Engineering Contradictions & Design Principles
Engineering Contradiction Analysis
1Reliability
If neural network technology is used, then deep learning service performance is improved, but professional knowledge requirements increase
Solution Approach 1:
The patent introduces an automated neural network deployment system that acts as an intermediary between the user and complex neural network technology. The system includes automated model selection, configuration, training, and deployment components that translate simple user requirements into complex technical operations without requiring users to have professional knowledge in neural networks
Solution Approach 2:
The deployment system performs self-service by automatically selecting appropriate neural network models, configuring training parameters, executing training processes, and deploying models to target devices based on user specifications. The system autonomously handles all technical complexities including hyperparameter tuning, model optimization, and resource allocation without human intervention in the technical decision-making process
2Measurement precision
If neural network model development is performed manually, then model accuracy can be optimized, but development time increases
Solution Approach 1:
The system performs preliminary actions by pre-configuring multiple neural network model templates with different architectures and parameters.
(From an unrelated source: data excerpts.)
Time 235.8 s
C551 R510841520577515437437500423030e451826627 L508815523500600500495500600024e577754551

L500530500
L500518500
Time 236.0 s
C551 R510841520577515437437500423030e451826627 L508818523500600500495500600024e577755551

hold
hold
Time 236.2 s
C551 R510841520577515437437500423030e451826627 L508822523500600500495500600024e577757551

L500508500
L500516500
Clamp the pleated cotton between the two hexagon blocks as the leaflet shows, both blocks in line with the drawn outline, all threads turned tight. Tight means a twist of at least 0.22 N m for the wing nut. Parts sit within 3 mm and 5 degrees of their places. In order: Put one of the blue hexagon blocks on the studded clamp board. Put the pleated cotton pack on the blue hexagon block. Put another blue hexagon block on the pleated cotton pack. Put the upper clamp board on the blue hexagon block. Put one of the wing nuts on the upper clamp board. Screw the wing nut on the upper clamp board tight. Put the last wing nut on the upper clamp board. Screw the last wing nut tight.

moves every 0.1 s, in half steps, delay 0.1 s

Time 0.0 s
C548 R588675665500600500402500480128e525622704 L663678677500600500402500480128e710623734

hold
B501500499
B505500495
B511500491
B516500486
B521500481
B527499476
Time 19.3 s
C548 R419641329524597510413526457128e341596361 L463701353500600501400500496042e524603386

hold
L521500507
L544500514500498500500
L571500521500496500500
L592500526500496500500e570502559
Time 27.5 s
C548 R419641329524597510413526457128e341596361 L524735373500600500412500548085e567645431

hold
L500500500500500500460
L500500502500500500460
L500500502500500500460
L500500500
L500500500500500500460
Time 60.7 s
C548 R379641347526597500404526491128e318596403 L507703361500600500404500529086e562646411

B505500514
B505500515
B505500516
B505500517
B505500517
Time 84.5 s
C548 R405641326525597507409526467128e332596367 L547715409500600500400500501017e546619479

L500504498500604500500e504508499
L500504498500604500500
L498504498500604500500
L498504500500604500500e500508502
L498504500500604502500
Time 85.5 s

When a user initiates deployment, the system automatically selects from these pre-prepared models and performs rapid configuration based on the specific requirements, eliminating the time-consuming manual model design and selection process while maintaining the ability to achieve accurate results
Solution Approach 2:
The deployment system automatically adjusts model parameters including architecture configuration, training hyperparameters, and optimization settings based on the target device specifications and performance requirements. This automated parameter tuning achieves model accuracy optimization without requiring manual intervention, significantly reducing development time while maintaining high model performance
Data Source
AI summary
Disclosed herein are a neural network model deployment method and apparatus for providing a deep learning service. The neural network model deployment method may include providing a specification wizard to a user, searching for and training a neural network based on a user requirement specification that is input through the specification wizard, generating a neural network template code based on the user requirement specification and the trained neural network, converting the trained neural network into a deployment neural network that is usable in a target device based on the user requirement specification, and deploying the deployment neural network to the target device.